Non-steroidal anti-inflammatory drugs recommended for gout have included phenylbutazone (since the 1950s), indo-metacin (1960s), propionic acid deriv-atives, such as naproxen and piroxicam (1970s), and diclofenac (1980s).

To prevent gout, scientists worked on treatments, such as probenecid and sulfinpyrazone, which successfully increased the amount of uric acid excreted. The major breakthrough was allopurinol, an enzyme (xanthine oxidase) inhibitor that limits the body’s production of uric acid.

George Hitchings and Gertrude Elion were awarded the 1988 Nobel prize in medicine for their work in its development. It is now the most frequently used uric acid lowering drug.

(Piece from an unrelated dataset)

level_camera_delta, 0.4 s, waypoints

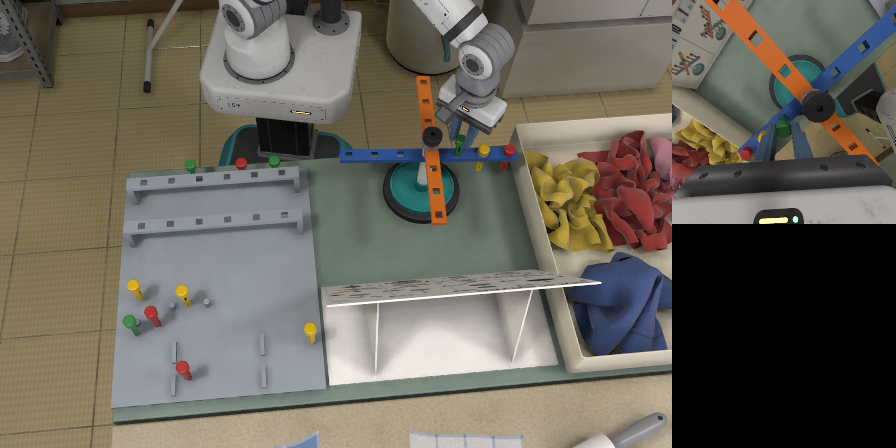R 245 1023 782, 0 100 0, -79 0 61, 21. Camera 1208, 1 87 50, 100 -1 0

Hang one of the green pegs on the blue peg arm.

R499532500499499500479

In May 2008, febuxostat was the first new type of gout medicine in four decades to receive EU marketing authorisation. Soon to be launched, it works as a selective xanthine oxidase inhibitor, lowering the levels of uric acid in the body so that crystals cannot form.

Effective drugs to lower uric acid levels in the bloodstream (whether by flushing it out or limiting its production) means that tophi are now rarely seen. However, the stereotypical 18th century overindulgent gout sufferer has a basis in today’s science.

Purines present in meat, seafood and some alcoholic drinks increase the build-up of uric acid. Inherited gout is due to a purine enzyme deficiency, so that the patient’s body does not process this chemical effectively.

Recent medical research has also confirmed that darker coloured alcoholic drinks, such as port, claret and porter, which were popular in the 1700s, are more likely to trigger acute attacks.

Although the learned references may not be familiar, Reverend Sydney Smith’s advice to gout patients in 1829 does not seem out of place today: “The sufferer must enter into a solemn pact with his stomach to relinquish all serious flirtation with the sirens of the kitchen and the houris of the wine cellar.”